We are used to the idea that points are zero dimensional, lines have one dimension, and planes have two dimensions. However, defining dimension of general sets in a careful way is not so easily done. Take for example, the Middle Thirds Cantor set, obtained by taking the unit interval and removing the middle third, and continuing this process indefinitely to the remaining intervals. What is the dimension of this set?

Such “fractal” sets occur naturally in analysis, probability, and dynamical systems, and mathematicians have developed several notions of dimension to study these sets. In this project, we will define various notions of dimension for sets in the plane, discuss some general properties of these dimensions, and use them to study interesting examples of fractal sets like the one described above. Possible directions for this project include constructing continuous yet nowhere differentiable functions, studying when fractal sets are a subset of a path in the plane, studying projections of fractal sets onto lines, or whatever other possible topic the student is interested in exploring. There are many possible directions.

Book: Complex Analysis by Theodore Gamelin

Prerequisites: A course in real analysis (e.g. MAT 319/320) and a course in complex analysis (e.g. MAT 342).

Let f_c(z)=z^2+c be a polynomial, with c ∈ C. When studying the dynamics of polynomials, one is interested in the behavior of a point under successful iterations by f. The Mandelbrot set M is defined as the set of c so that the sequence of iterates,{0,c,c^2+c,(c^2+c)^2+c,...}, is bounded. Despite this simple definition, much is still unknown about the Mandelbrot set, and therefore much is still unknown about the iteration of even these simple quadratic polynomials! In this project, we will learn how to study the dynamics of polynomials, with an emphasis on specific examples, trying to avoid any difficult general theory where we can. We will see that we can partition the plane into a stable set called the Fatou set, and a fractal chaotic set called the Julia set. We will see how the dynamics of specific polynomials f_c relates to the Mandelbrot set.

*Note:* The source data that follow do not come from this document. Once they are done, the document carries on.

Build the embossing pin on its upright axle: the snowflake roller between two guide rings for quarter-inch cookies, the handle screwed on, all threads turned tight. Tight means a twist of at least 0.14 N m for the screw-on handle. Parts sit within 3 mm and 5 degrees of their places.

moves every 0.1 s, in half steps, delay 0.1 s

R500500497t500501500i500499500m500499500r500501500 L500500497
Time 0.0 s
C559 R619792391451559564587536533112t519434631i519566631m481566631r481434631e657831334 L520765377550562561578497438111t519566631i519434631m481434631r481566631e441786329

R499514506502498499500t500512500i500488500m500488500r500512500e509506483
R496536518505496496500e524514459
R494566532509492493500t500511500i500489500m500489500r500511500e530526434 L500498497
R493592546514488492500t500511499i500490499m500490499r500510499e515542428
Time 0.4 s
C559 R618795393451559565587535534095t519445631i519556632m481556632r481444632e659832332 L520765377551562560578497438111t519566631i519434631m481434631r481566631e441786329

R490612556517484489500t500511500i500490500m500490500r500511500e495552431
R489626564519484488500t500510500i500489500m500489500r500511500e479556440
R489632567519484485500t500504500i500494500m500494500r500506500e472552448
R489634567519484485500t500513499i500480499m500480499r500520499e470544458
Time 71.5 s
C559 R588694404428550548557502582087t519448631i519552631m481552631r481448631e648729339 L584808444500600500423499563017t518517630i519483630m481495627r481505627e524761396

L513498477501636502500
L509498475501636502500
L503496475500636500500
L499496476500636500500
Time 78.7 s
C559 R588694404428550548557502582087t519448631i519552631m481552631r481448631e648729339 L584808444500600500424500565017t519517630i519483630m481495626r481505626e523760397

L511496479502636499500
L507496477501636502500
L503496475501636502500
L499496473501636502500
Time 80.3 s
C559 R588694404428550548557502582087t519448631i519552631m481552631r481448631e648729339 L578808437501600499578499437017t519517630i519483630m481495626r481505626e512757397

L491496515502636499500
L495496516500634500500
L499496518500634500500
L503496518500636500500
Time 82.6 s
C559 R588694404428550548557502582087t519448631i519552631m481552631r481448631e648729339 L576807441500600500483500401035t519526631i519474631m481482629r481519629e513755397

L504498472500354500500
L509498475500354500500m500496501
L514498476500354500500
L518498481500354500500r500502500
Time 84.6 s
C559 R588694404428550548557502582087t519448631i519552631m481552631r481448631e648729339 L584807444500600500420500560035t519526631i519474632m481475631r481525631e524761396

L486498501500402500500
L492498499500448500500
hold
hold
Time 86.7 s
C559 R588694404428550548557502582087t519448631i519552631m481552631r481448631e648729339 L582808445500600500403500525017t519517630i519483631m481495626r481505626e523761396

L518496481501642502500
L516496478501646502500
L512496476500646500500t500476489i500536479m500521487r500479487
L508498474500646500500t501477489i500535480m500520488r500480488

After learning the basics, we can proceed in many directions. One direction is learning how to draw computer images of the Mandelbrot set, and of Julia sets of polynomials. We would also learn the mathematics of why our programs work.

These sets have an interesting fractal structure. Students could also study the theory behind Newton’s method, a technique learned in calculus courses to find the zeros of polynomials. Students could also learn about iterating rational or general entire functions, or learn the proofs and the complex analysis behind some of the several important tools we use in this area.

Book: Dynamic Programming and Optimal Control, Vol. II, 4th Edition: Approximate Dynamic Programming, by Dimitri P. Bertsekas

Prerequisites: A course in linear algebra (e.g. MAT 211). Exposure to real analysis (e.g. MAT 319) is a bonus.

How should rational agents plan for the future? This is the underlying question asked by the Federal Reserve, your neighbor’s Roomba, the electric utility company, and the AlphaZero chess player. Each of these problems features agents interacting with uncertain, evolving environments. Agents are tasked with finding policies that optimize their outcomes with respect to particular performance criteria. In this project, the mentee will explore the theory of Markov Decision Processes, the mathematical model at the heart of this class of optimization problems. They will prove the existence of optimal policies for finite and infinite horizon MDPs under the expected total discounted reward criterion, and study algorithms which directly compute these policies. Depending on the mentee’s interests and maturity, this project can either adopt a more theoretical flavor with analysis of additional performance criteria, or a more applied flavor with reinforcement learning.